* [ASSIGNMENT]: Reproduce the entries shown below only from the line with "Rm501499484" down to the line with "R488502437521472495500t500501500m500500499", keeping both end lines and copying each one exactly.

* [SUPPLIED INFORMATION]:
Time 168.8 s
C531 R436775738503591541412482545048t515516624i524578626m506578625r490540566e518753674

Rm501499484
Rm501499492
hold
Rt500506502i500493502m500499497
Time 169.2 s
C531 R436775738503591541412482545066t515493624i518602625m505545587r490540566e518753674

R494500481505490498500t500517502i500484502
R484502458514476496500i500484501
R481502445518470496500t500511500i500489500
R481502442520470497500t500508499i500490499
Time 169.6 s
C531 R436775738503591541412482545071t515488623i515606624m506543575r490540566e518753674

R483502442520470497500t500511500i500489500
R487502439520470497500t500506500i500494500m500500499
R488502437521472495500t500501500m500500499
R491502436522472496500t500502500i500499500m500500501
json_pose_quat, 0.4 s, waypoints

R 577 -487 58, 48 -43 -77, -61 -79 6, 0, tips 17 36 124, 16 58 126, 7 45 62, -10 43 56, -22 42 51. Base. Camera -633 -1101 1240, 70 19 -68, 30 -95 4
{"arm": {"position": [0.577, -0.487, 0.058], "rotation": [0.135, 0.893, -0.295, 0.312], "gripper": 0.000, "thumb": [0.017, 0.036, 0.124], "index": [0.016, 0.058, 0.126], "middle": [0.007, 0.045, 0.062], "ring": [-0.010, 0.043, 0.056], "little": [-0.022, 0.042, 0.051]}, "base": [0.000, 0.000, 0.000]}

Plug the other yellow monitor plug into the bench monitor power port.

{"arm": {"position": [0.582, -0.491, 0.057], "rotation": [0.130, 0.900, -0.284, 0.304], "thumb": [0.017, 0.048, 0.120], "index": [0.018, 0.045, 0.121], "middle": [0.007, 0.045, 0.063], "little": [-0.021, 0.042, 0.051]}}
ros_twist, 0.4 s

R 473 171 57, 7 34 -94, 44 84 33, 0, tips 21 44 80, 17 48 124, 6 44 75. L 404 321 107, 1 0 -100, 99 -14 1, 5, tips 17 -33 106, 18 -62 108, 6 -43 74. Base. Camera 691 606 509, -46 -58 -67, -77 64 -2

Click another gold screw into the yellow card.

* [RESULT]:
Rm501499484
Rm501499492
hold
Rt500506502i500493502m500499497
Time 169.2 s
C531 R436775738503591541412482545066t515493624i518602625m505545587r490540566e518753674

R494500481505490498500t500517502i500484502
R484502458514476496500i500484501
R481502445518470496500t500511500i500489500
R481502442520470497500t500508499i500490499
Time 169.6 s
C531 R436775738503591541412482545071t515488623i515606624m506543575r490540566e518753674

R483502442520470497500t500511500i500489500
R487502439520470497500t500506500i500494500m500500499
R488502437521472495500t500501500m500500499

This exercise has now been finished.